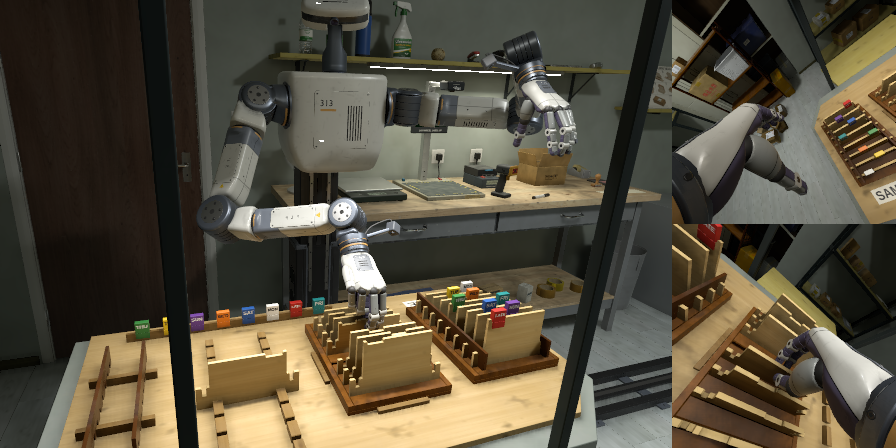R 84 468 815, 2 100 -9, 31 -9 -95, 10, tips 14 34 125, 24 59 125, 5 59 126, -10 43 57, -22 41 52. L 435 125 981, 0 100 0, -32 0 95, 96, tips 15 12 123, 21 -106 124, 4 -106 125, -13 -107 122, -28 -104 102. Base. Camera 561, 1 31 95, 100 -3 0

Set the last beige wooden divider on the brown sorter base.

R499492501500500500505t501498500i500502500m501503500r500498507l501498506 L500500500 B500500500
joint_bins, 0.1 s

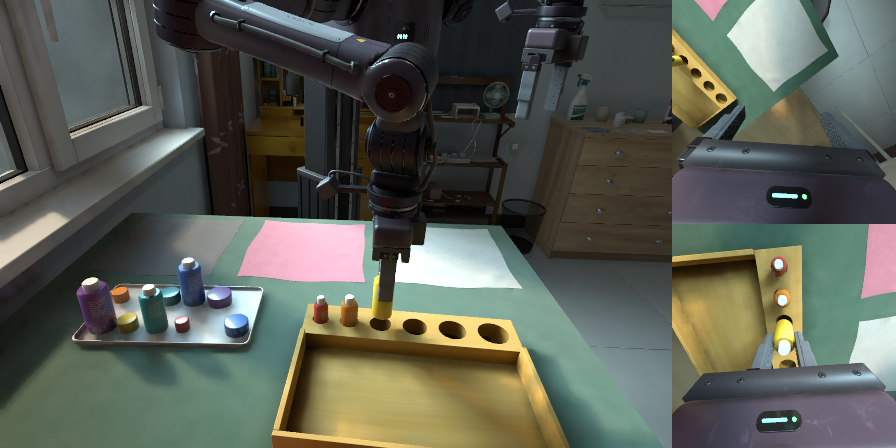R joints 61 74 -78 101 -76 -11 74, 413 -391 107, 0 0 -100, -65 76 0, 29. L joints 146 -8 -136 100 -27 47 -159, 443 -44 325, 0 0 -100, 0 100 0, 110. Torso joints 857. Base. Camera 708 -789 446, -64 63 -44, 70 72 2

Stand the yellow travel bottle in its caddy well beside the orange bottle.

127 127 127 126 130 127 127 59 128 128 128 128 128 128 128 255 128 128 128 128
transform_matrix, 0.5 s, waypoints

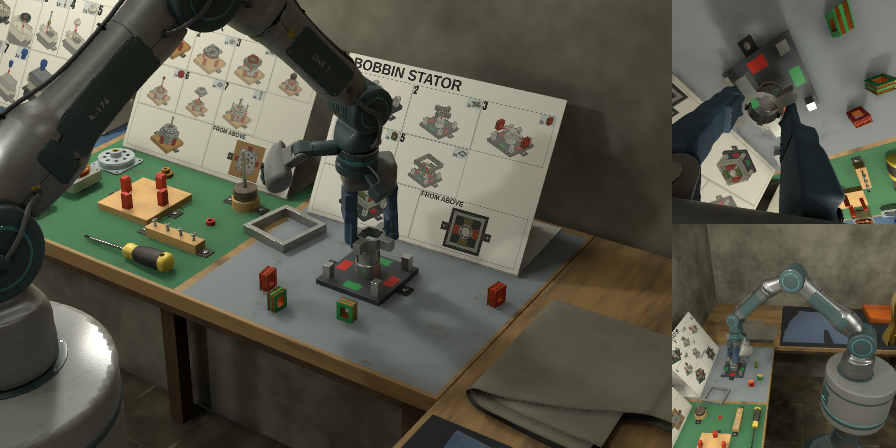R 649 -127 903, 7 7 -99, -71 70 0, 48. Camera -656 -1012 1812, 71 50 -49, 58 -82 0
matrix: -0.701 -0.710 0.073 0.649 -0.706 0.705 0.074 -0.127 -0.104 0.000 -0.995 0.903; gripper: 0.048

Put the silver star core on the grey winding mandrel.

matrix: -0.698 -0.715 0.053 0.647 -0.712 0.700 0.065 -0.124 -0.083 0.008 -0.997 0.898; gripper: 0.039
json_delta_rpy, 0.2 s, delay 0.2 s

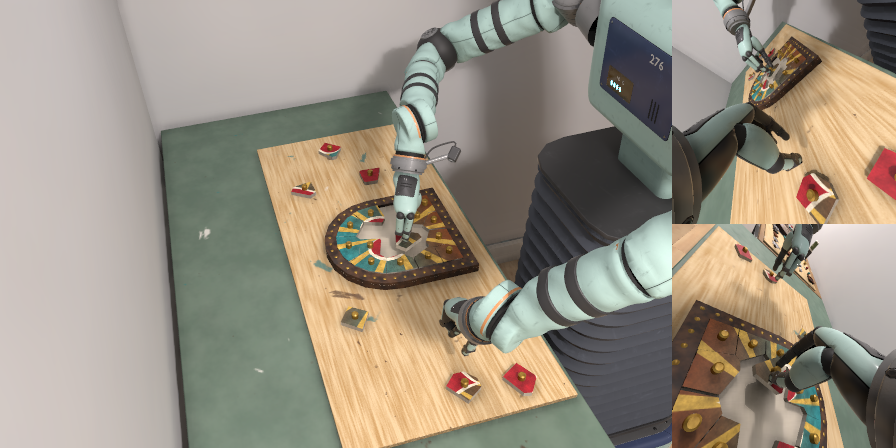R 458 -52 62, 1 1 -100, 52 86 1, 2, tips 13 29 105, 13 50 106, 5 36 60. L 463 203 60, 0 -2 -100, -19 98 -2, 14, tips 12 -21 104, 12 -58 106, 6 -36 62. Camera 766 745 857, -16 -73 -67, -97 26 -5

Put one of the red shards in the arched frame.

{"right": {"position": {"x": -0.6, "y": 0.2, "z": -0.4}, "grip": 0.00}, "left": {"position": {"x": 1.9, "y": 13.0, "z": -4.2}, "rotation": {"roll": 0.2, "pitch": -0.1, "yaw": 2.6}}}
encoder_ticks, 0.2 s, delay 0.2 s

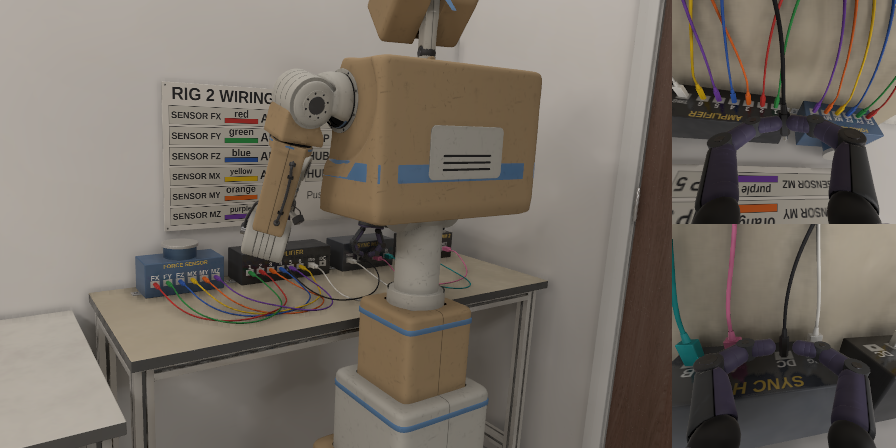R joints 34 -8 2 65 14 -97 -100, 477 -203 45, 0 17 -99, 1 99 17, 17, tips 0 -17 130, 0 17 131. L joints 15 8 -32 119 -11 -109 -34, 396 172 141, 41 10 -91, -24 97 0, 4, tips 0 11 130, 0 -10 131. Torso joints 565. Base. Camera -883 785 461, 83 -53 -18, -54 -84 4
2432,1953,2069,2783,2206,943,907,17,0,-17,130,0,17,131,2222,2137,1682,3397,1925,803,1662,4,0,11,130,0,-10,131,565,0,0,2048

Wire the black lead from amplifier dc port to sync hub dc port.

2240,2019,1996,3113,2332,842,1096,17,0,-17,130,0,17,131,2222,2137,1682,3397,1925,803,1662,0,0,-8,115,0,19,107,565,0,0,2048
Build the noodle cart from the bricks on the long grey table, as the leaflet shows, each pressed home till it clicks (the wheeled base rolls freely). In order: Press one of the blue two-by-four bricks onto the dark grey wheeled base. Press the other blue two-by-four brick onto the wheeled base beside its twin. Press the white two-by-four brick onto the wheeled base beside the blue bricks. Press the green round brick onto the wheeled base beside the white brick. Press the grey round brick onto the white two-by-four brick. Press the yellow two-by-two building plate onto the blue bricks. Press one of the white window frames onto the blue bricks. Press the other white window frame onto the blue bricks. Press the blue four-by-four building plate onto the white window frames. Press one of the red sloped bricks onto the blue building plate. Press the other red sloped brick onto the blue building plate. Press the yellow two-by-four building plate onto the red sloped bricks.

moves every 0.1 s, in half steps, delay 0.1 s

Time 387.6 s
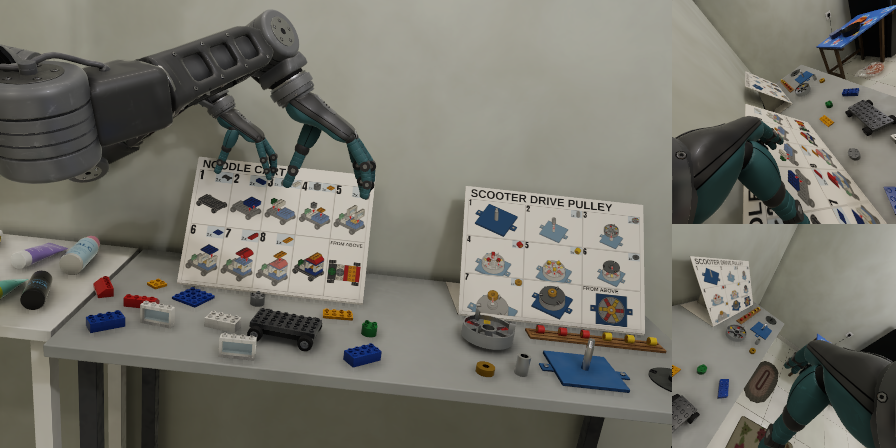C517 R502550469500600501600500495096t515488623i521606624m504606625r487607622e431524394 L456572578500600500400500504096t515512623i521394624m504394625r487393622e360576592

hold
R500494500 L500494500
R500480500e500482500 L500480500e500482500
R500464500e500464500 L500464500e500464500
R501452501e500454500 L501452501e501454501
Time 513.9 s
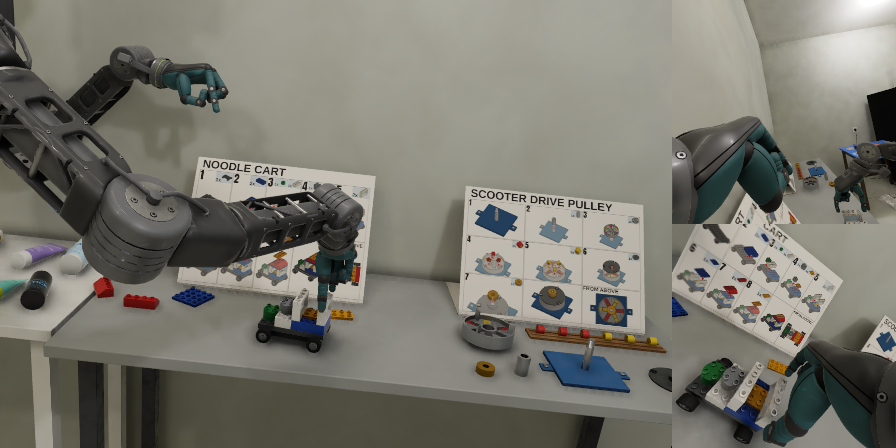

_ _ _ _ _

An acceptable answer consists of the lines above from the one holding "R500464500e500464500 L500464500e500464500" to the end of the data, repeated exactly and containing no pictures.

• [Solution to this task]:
R500464500e500464500 L500464500e500464500
R501452501e500454500 L501452501e501454501
Time 513.9 s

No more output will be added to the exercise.